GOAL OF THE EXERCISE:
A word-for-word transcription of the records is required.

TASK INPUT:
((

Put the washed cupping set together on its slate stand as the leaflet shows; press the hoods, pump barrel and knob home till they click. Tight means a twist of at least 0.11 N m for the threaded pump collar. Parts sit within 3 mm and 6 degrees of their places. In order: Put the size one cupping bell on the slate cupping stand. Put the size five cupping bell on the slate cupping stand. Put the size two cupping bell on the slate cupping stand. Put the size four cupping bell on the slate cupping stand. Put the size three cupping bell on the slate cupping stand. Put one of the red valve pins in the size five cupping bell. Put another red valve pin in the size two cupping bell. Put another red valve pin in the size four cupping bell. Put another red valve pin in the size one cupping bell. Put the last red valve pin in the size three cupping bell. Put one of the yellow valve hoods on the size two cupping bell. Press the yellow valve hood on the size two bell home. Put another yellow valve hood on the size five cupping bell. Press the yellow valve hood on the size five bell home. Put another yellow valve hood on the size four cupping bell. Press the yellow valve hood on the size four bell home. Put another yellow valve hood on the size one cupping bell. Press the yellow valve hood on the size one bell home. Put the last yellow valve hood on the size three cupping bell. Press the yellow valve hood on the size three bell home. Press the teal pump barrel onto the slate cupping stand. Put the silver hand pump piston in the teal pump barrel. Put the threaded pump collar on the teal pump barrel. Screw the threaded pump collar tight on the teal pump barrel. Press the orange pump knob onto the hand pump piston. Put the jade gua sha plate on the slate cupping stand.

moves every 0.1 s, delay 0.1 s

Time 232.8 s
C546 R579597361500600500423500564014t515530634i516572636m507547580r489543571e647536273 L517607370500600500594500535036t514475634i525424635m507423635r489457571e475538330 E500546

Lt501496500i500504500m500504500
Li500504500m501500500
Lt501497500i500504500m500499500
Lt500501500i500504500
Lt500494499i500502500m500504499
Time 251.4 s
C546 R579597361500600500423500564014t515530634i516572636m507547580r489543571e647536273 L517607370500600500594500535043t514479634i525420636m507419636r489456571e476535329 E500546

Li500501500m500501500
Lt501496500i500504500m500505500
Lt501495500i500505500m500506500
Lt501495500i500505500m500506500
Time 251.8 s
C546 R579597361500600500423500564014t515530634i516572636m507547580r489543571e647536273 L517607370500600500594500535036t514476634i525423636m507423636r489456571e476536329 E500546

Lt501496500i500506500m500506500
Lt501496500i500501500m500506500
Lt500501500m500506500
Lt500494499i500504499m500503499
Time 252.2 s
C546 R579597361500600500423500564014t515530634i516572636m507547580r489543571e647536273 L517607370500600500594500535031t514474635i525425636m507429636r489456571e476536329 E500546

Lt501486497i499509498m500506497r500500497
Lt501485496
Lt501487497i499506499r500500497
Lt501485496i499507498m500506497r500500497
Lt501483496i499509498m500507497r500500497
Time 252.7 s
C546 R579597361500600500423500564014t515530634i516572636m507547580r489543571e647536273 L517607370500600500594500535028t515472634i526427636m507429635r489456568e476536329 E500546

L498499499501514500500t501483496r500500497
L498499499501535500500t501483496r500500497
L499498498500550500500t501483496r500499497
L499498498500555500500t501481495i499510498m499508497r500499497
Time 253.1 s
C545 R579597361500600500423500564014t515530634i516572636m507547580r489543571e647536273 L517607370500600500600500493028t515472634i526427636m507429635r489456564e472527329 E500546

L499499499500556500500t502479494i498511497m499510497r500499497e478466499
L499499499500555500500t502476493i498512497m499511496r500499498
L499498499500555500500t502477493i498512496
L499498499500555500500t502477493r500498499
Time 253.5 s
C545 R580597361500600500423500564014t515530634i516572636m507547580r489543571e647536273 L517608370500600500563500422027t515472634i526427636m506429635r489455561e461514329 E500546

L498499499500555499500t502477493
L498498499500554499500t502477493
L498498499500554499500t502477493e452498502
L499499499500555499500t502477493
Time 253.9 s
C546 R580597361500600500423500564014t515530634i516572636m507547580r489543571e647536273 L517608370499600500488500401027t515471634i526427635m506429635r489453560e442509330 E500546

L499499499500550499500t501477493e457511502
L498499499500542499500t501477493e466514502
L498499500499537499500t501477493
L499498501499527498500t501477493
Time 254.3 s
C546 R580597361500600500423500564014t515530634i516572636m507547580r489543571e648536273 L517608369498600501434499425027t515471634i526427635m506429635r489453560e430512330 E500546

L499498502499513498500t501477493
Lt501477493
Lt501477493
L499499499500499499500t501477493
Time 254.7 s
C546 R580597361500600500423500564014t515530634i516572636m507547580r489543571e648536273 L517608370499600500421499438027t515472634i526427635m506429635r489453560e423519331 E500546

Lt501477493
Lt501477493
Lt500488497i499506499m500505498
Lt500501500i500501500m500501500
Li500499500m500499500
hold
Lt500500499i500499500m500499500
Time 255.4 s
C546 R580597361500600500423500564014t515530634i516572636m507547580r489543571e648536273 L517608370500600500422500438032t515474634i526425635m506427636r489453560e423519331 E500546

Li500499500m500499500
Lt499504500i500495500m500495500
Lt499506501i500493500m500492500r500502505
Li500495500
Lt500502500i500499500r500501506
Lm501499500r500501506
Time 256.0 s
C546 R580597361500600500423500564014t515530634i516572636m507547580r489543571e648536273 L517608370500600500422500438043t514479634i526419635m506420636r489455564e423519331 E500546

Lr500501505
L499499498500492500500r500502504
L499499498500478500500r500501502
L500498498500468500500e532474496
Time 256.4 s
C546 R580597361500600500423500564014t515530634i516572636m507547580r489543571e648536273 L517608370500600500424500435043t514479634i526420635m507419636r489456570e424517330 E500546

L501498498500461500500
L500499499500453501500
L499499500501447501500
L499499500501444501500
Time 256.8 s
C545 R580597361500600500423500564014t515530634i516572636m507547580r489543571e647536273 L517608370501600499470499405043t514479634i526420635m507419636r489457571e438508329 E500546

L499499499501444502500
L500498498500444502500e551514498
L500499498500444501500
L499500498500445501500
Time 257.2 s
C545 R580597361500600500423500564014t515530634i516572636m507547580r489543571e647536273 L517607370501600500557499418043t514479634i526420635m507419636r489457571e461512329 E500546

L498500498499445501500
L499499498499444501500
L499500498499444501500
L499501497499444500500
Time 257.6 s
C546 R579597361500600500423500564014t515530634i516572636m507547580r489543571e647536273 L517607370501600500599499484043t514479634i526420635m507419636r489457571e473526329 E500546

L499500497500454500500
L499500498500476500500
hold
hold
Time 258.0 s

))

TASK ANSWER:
Put the washed cupping set together on its slate stand as the leaflet shows; press the hoods, pump barrel and knob home till they click. Tight means a twist of at least 0.11 N m for the threaded pump collar. Parts sit within 3 mm and 6 degrees of their places. In order: Put the size one cupping bell on the slate cupping stand. Put the size five cupping bell on the slate cupping stand. Put the size two cupping bell on the slate cupping stand. Put the size four cupping bell on the slate cupping stand. Put the size three cupping bell on the slate cupping stand. Put one of the red valve pins in the size five cupping bell. Put another red valve pin in the size two cupping bell. Put another red valve pin in the size four cupping bell. Put another red valve pin in the size one cupping bell. Put the last red valve pin in the size three cupping bell. Put one of the yellow valve hoods on the size two cupping bell. Press the yellow valve hood on the size two bell home. Put another yellow valve hood on the size five cupping bell. Press the yellow valve hood on the size five bell home. Put another yellow valve hood on the size four cupping bell. Press the yellow valve hood on the size four bell home. Put another yellow valve hood on the size one cupping bell. Press the yellow valve hood on the size one bell home. Put the last yellow valve hood on the size three cupping bell. Press the yellow valve hood on the size three bell home. Press the teal pump barrel onto the slate cupping stand. Put the silver hand pump piston in the teal pump barrel. Put the threaded pump collar on the teal pump barrel. Screw the threaded pump collar tight on the teal pump barrel. Press the orange pump knob onto the hand pump piston. Put the jade gua sha plate on the slate cupping stand.

moves every 0.1 s, delay 0.1 s

Time 232.8 s
C546 R579597361500600500423500564014t515530634i516572636m507547580r489543571e647536273 L517607370500600500594500535036t514475634i525424635m507423635r489457571e475538330 E500546

Lt501496500i500504500m500504500
Li500504500m501500500
Lt501497500i500504500m500499500
Lt500501500i500504500
Lt500494499i500502500m500504499
Time 251.4 s
C546 R579597361500600500423500564014t515530634i516572636m507547580r489543571e647536273 L517607370500600500594500535043t514479634i525420636m507419636r489456571e476535329 E500546

Li500501500m500501500
Lt501496500i500504500m500505500
Lt501495500i500505500m500506500
Lt501495500i500505500m500506500
Time 251.8 s
C546 R579597361500600500423500564014t515530634i516572636m507547580r489543571e647536273 L517607370500600500594500535036t514476634i525423636m507423636r489456571e476536329 E500546

Lt501496500i500506500m500506500
Lt501496500i500501500m500506500
Lt500501500m500506500
Lt500494499i500504499m500503499
Time 252.2 s
C546 R579597361500600500423500564014t515530634i516572636m507547580r489543571e647536273 L517607370500600500594500535031t514474635i525425636m507429636r489456571e476536329 E500546

Lt501486497i499509498m500506497r500500497
Lt501485496
Lt501487497i499506499r500500497
Lt501485496i499507498m500506497r500500497
Lt501483496i499509498m500507497r500500497
Time 252.7 s
C546 R579597361500600500423500564014t515530634i516572636m507547580r489543571e647536273 L517607370500600500594500535028t515472634i526427636m507429635r489456568e476536329 E500546

L498499499501514500500t501483496r500500497
L498499499501535500500t501483496r500500497
L499498498500550500500t501483496r500499497
L499498498500555500500t501481495i499510498m499508497r500499497
Time 253.1 s
C545 R579597361500600500423500564014t515530634i516572636m507547580r489543571e647536273 L517607370500600500600500493028t515472634i526427636m507429635r489456564e472527329 E500546

L499499499500556500500t502479494i498511497m499510497r500499497e478466499
L499499499500555500500t502476493i498512497m499511496r500499498
L499498499500555500500t502477493i498512496
L499498499500555500500t502477493r500498499
Time 253.5 s
C545 R580597361500600500423500564014t515530634i516572636m507547580r489543571e647536273 L517608370500600500563500422027t515472634i526427636m506429635r489455561e461514329 E500546

L498499499500555499500t502477493
L498498499500554499500t502477493
L498498499500554499500t502477493e452498502
L499499499500555499500t502477493
Time 253.9 s
C546 R580597361500600500423500564014t515530634i516572636m507547580r489543571e647536273 L517608370499600500488500401027t515471634i526427635m506429635r489453560e442509330 E500546

L499499499500550499500t501477493e457511502
L498499499500542499500t501477493e466514502
L498499500499537499500t501477493
L499498501499527498500t501477493
Time 254.3 s
C546 R580597361500600500423500564014t515530634i516572636m507547580r489543571e648536273 L517608369498600501434499425027t515471634i526427635m506429635r489453560e430512330 E500546

L499498502499513498500t501477493
Lt501477493
Lt501477493
L499499499500499499500t501477493
Time 254.7 s
C546 R580597361500600500423500564014t515530634i516572636m507547580r489543571e648536273 L517608370499600500421499438027t515472634i526427635m506429635r489453560e423519331 E500546

Lt501477493
Lt501477493
Lt500488497i499506499m500505498
Lt500501500i500501500m500501500
Li500499500m500499500
hold
Lt500500499i500499500m500499500
Time 255.4 s
C546 R580597361500600500423500564014t515530634i516572636m507547580r489543571e648536273 L517608370500600500422500438032t515474634i526425635m506427636r489453560e423519331 E500546

Li500499500m500499500
Lt499504500i500495500m500495500
Lt499506501i500493500m500492500r500502505
Li500495500
Lt500502500i500499500r500501506
Lm501499500r500501506
Time 256.0 s
C546 R580597361500600500423500564014t515530634i516572636m507547580r489543571e648536273 L517608370500600500422500438043t514479634i526419635m506420636r489455564e423519331 E500546

Lr500501505
L499499498500492500500r500502504
L499499498500478500500r500501502
L500498498500468500500e532474496
Time 256.4 s
C546 R580597361500600500423500564014t515530634i516572636m507547580r489543571e648536273 L517608370500600500424500435043t514479634i526420635m507419636r489456570e424517330 E500546

L501498498500461500500
L500499499500453501500
L499499500501447501500
L499499500501444501500
Time 256.8 s
C545 R580597361500600500423500564014t515530634i516572636m507547580r489543571e647536273 L517608370501600499470499405043t514479634i526420635m507419636r489457571e438508329 E500546

L499499499501444502500
L500498498500444502500e551514498
L500499498500444501500
L499500498500445501500
Time 257.2 s
C545 R580597361500600500423500564014t515530634i516572636m507547580r489543571e647536273 L517607370501600500557499418043t514479634i526420635m507419636r489457571e461512329 E500546

L498500498499445501500
L499499498499444501500
L499500498499444501500
L499501497499444500500
Time 257.6 s
C546 R579597361500600500423500564014t515530634i516572636m507547580r489543571e647536273 L517607370501600500599499484043t514479634i526420635m507419636r489457571e473526329 E500546

L499500497500454500500
L499500498500476500500
hold
hold
Time 258.0 s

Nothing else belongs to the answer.